What special counseling is needed for women taking Rituximab?

Answer 60

They must use reliable contraception while taking the drug and avoid pregnancy for 4-6 months after therapy.

Question 61

So corticosteroids and RA…. Is that a good thing?

Answer 61

Basically yes, low-medium dose glucocorticoids are beneficial in treating RA and the risks are not as big a deal as people make them out to be.

Question 62

How do glucocorticoids work?

Answer 62

The majority of the anti-inflammatory effects occur via cytosolic GC receptors that get activated and up regulate or downregulate protein synthesis by binding specific DNA binding sites.
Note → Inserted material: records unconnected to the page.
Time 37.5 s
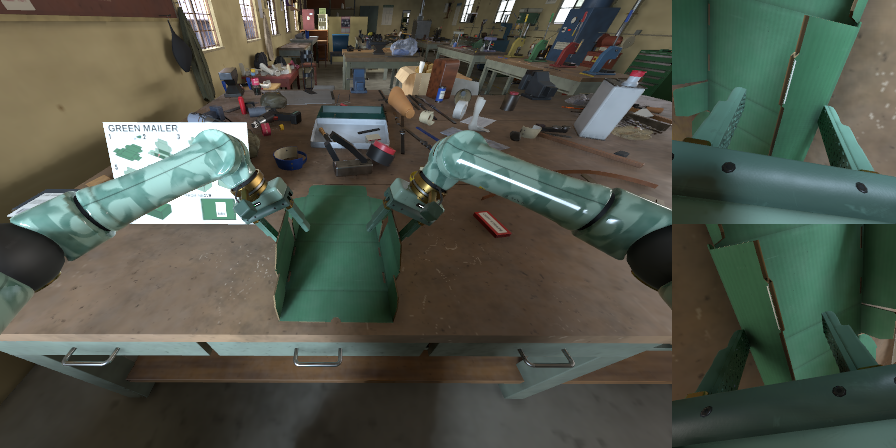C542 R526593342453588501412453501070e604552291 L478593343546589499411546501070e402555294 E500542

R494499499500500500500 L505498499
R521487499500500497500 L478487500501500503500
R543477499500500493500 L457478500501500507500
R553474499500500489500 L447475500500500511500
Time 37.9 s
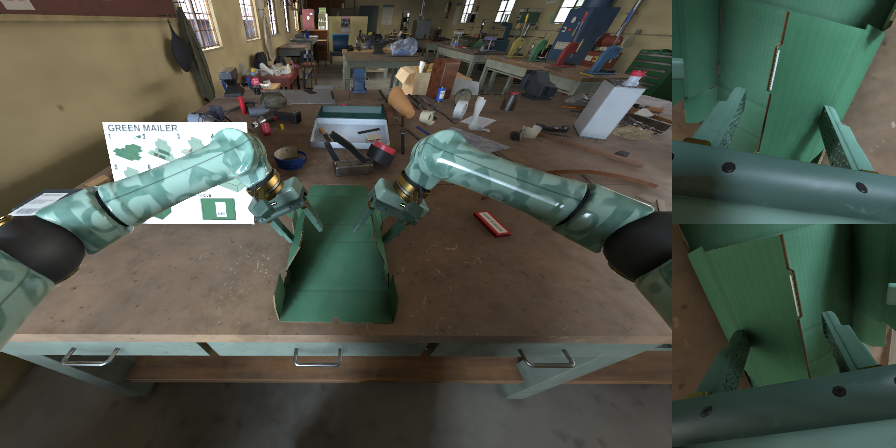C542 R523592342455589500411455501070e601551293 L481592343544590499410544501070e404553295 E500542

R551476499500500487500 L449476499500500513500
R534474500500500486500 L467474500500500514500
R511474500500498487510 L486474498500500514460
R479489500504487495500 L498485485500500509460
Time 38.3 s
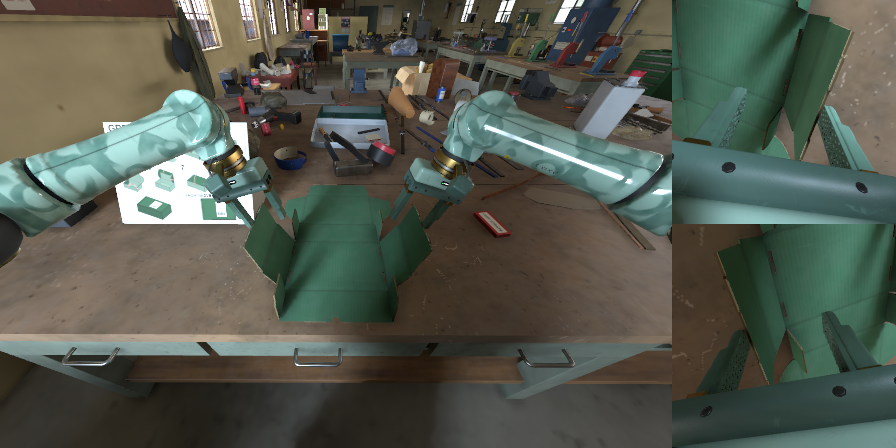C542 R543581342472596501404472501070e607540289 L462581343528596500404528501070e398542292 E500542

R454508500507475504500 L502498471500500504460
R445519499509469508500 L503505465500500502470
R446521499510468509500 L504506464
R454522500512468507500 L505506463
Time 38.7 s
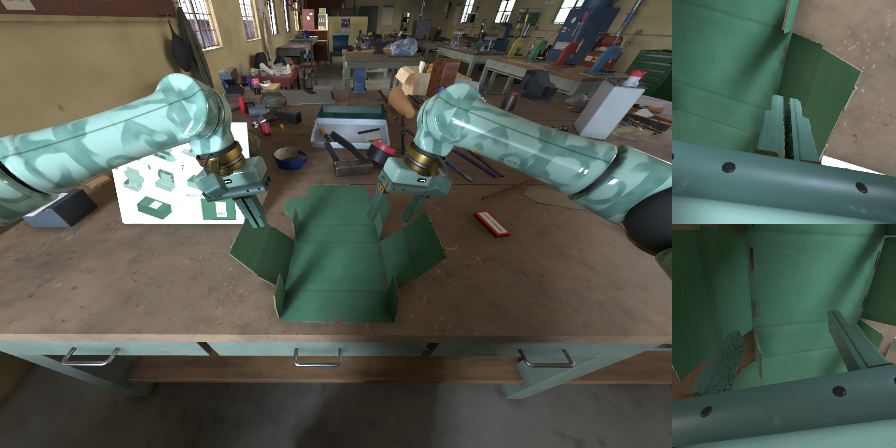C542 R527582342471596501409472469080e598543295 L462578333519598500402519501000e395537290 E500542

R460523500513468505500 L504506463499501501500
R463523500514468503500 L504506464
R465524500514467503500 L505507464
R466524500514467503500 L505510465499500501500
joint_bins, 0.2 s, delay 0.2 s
Also negatively interfere with the function of transcription factors like NF-kB, AP-1, and NF-AT. Get reduced synthesis of proinflammatory cytokines and reduced production of receptor activator of nuclear factor kappa B ligand

Question 63

Which steroids mentioned are injectable?

Answer 63

Hydrocortisone, triamcinolone, betamethasone, and dexamethasone

Question 64

Cox 2 selective NSAID?

Answer 64

Celecoxib

Question 65

Does taking NSAIDs with food help with GI disturbances?

Answer 65

There is no evidence this helps. It may actually be worse to do this bc the drug absorption is changed and people are all like, “omg I’m still in pain I’ll take more ibuprofen” and then they have a bigger dose and get worse side effects

Question 66

What NSAID inhibits aspirin’s activity?

Answer 66

Ibuprofen

Question 67

Only NSAID associated with significant adverse effects in normal clinical doses?

Answer 67

Sulindac

Question 68

NSAID with highest liver safety profile?

Answer 68

Ibuprofen

Question 69

What receptor is being targeted in NM blocking drugs?

Answer 69

Nicotinic M receptor - neuromuscular end plate

Question 70

What are the non-depolarizing agents in neuromuscular blocking drugs?

Answer 70

Atracurium, cisatracurium, D-tubocurarine, pancuronium, rocuronium, vecuronium

Question 71

Metabolic info for non-depolarizing drugs?

Answer 71

Rapid distribution, slow elimination.

Hepatically eliminated < duration than renal

Question 72

Adverse effect of atracurium?

Answer 72

Seizures from metabolic product laudanosine

Question 73

Why is cisatracurium better than atracurium?

Answer 73

Has less dependence on hepatic inactivation, produced less laudanosine so less concern about seizures

All the advantages of atracurium with fewer side effects

Question 74

Succinylcholine —what’s its deal

Answer 74

Extremely short duration of action. Rapidly hydrolyzed by pseudoxholinesterase. Very good for short procedures like intubation

Question 75

Adverse effects of succinylcholine

Answer 75

All sorts of bad stuff: hemodynamics changes, Hyperkalemia (can be lethal), prolonged blockade, increased iop and icp, muscle pain, myoglobinemia, malignant hypothermia, anaphylaxis

Question 76

Treatment of malignant hypothermia?

Answer 76

Dantrolene

Question 77

Name some Reversal agents

Answer 77

Pyridostigmine, neostigmine, edrophonium, and sugammedex

Question 78

What does sugammedex do?

Answer 78

It rapidly encapsulates steroids and reverses any depth of blockade of neuromuscular blockade. Doesn’t work against non-steroidal neuromuscular blocking agent

Question 79

Important to remember about NM blockers!

Answer 79

They don’t relieve pain or anxiety! Just paralyze.